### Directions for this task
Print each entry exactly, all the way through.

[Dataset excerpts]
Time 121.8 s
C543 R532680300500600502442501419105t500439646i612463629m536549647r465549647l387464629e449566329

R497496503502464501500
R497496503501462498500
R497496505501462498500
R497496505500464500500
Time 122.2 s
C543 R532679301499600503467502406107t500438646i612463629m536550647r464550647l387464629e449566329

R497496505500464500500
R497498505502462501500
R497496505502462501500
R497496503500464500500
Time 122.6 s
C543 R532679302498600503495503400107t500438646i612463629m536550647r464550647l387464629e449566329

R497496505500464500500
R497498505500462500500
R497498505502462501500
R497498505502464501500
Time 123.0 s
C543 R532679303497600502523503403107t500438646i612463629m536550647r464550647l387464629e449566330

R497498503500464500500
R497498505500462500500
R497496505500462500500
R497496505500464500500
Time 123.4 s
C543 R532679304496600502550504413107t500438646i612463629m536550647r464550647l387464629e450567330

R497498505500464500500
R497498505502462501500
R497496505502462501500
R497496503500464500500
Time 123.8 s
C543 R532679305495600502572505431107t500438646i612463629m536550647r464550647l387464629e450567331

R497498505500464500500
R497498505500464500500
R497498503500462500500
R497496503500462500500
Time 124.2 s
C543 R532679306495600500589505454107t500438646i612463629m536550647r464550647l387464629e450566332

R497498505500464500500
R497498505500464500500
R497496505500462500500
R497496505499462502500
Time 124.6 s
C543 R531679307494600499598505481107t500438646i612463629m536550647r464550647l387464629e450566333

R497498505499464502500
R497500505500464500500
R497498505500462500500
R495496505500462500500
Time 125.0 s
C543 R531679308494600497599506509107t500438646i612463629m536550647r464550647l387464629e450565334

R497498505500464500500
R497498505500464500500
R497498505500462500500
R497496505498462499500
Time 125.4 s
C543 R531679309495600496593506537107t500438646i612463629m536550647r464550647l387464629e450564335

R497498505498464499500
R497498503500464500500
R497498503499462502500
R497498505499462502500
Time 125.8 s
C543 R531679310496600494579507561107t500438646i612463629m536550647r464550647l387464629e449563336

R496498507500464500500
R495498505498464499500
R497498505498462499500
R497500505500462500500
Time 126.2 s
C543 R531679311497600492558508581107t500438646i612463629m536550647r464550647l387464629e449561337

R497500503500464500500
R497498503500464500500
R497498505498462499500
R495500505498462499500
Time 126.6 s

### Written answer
Time 121.8 s
C543 R532680300500600502442501419105t500439646i612463629m536549647r465549647l387464629e449566329

R497496503502464501500
R497496503501462498500
R497496505501462498500
R497496505500464500500
Time 122.2 s
C543 R532679301499600503467502406107t500438646i612463629m536550647r464550647l387464629e449566329

R497496505500464500500
R497498505502462501500
R497496505502462501500
R497496503500464500500
Time 122.6 s
C543 R532679302498600503495503400107t500438646i612463629m536550647r464550647l387464629e449566329

R497496505500464500500
R497498505500462500500
R497498505502462501500
R497498505502464501500
Time 123.0 s
C543 R532679303497600502523503403107t500438646i612463629m536550647r464550647l387464629e449566330

R497498503500464500500
R497498505500462500500
R497496505500462500500
R497496505500464500500
Time 123.4 s
C543 R532679304496600502550504413107t500438646i612463629m536550647r464550647l387464629e450567330

R497498505500464500500
R497498505502462501500
R497496505502462501500
R497496503500464500500
Time 123.8 s
C543 R532679305495600502572505431107t500438646i612463629m536550647r464550647l387464629e450567331

R497498505500464500500
R497498505500464500500
R497498503500462500500
R497496503500462500500
Time 124.2 s
C543 R532679306495600500589505454107t500438646i612463629m536550647r464550647l387464629e450566332

R497498505500464500500
R497498505500464500500
R497496505500462500500
R497496505499462502500
Time 124.6 s
C543 R531679307494600499598505481107t500438646i612463629m536550647r464550647l387464629e450566333

R497498505499464502500
R497500505500464500500
R497498505500462500500
R495496505500462500500
Time 125.0 s
C543 R531679308494600497599506509107t500438646i612463629m536550647r464550647l387464629e450565334

R497498505500464500500
R497498505500464500500
R497498505500462500500
R497496505498462499500
Time 125.4 s
C543 R531679309495600496593506537107t500438646i612463629m536550647r464550647l387464629e450564335

R497498505498464499500
R497498503500464500500
R497498503499462502500
R497498505499462502500
Time 125.8 s
C543 R531679310496600494579507561107t500438646i612463629m536550647r464550647l387464629e449563336

R496498507500464500500
R495498505498464499500
R497498505498462499500
R497500505500462500500
Time 126.2 s
C543 R531679311497600492558508581107t500438646i612463629m536550647r464550647l387464629e449561337

R497500503500464500500
R497498503500464500500
R497498505498462499500
R495500505498462499500
Time 126.6 s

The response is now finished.